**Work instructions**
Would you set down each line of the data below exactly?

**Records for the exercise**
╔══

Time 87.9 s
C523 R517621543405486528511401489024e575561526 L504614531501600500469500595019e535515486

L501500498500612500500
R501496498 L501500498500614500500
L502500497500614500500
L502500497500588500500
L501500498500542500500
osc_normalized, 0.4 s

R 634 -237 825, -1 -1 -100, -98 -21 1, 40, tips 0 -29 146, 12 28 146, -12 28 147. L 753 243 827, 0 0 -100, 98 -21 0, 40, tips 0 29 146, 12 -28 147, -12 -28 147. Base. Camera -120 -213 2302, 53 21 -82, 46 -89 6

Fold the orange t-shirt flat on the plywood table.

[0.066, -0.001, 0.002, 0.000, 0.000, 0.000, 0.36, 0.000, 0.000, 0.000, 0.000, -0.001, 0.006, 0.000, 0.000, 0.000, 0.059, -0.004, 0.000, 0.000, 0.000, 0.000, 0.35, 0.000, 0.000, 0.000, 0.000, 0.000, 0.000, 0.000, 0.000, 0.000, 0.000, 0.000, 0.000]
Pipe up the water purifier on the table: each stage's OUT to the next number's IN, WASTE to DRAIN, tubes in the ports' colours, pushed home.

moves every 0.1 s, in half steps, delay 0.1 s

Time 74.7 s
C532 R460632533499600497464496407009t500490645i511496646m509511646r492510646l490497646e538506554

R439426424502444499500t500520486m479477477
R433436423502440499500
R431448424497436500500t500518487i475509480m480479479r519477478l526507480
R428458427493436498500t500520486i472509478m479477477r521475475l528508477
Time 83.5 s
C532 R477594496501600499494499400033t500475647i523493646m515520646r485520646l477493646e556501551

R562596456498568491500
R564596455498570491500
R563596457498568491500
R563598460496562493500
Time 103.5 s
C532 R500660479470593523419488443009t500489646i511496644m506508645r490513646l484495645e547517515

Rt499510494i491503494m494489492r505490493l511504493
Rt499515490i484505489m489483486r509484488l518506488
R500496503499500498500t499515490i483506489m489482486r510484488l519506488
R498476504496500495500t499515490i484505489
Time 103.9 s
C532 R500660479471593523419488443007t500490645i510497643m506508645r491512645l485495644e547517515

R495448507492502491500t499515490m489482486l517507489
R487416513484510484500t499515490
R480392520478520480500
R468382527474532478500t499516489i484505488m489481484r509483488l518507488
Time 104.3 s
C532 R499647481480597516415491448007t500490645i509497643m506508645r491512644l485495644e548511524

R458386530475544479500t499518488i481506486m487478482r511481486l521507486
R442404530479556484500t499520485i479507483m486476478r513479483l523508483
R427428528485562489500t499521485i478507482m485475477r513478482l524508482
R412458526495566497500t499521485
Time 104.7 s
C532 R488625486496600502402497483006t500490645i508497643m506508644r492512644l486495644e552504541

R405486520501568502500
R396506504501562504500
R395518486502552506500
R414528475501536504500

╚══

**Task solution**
Time 87.9 s
C523 R517621543405486528511401489024e575561526 L504614531501600500469500595019e535515486

L501500498500612500500
R501496498 L501500498500614500500
L502500497500614500500
L502500497500588500500
L501500498500542500500
osc_normalized, 0.4 s

R 634 -237 825, -1 -1 -100, -98 -21 1, 40, tips 0 -29 146, 12 28 146, -12 28 147. L 753 243 827, 0 0 -100, 98 -21 0, 40, tips 0 29 146, 12 -28 147, -12 -28 147. Base. Camera -120 -213 2302, 53 21 -82, 46 -89 6

Fold the orange t-shirt flat on the plywood table.

[0.066, -0.001, 0.002, 0.000, 0.000, 0.000, 0.36, 0.000, 0.000, 0.000, 0.000, -0.001, 0.006, 0.000, 0.000, 0.000, 0.059, -0.004, 0.000, 0.000, 0.000, 0.000, 0.35, 0.000, 0.000, 0.000, 0.000, 0.000, 0.000, 0.000, 0.000, 0.000, 0.000, 0.000, 0.000]
Pipe up the water purifier on the table: each stage's OUT to the next number's IN, WASTE to DRAIN, tubes in the ports' colours, pushed home.

moves every 0.1 s, in half steps, delay 0.1 s

Time 74.7 s
C532 R460632533499600497464496407009t500490645i511496646m509511646r492510646l490497646e538506554

R439426424502444499500t500520486m479477477
R433436423502440499500
R431448424497436500500t500518487i475509480m480479479r519477478l526507480
R428458427493436498500t500520486i472509478m479477477r521475475l528508477
Time 83.5 s
C532 R477594496501600499494499400033t500475647i523493646m515520646r485520646l477493646e556501551

R562596456498568491500
R564596455498570491500
R563596457498568491500
R563598460496562493500
Time 103.5 s
C532 R500660479470593523419488443009t500489646i511496644m506508645r490513646l484495645e547517515

Rt499510494i491503494m494489492r505490493l511504493
Rt499515490i484505489m489483486r509484488l518506488
R500496503499500498500t499515490i483506489m489482486r510484488l519506488
R498476504496500495500t499515490i484505489
Time 103.9 s
C532 R500660479471593523419488443007t500490645i510497643m506508645r491512645l485495644e547517515

R495448507492502491500t499515490m489482486l517507489
R487416513484510484500t499515490
R480392520478520480500
R468382527474532478500t499516489i484505488m489481484r509483488l518507488
Time 104.3 s
C532 R499647481480597516415491448007t500490645i509497643m506508645r491512644l485495644e548511524

R458386530475544479500t499518488i481506486m487478482r511481486l521507486
R442404530479556484500t499520485i479507483m486476478r513479483l523508483
R427428528485562489500t499521485i478507482m485475477r513478482l524508482
R412458526495566497500t499521485
Time 104.7 s
C532 R488625486496600502402497483006t500490645i508497643m506508644r492512644l486495644e552504541

R405486520501568502500
R396506504501562504500
R395518486502552506500
R414528475501536504500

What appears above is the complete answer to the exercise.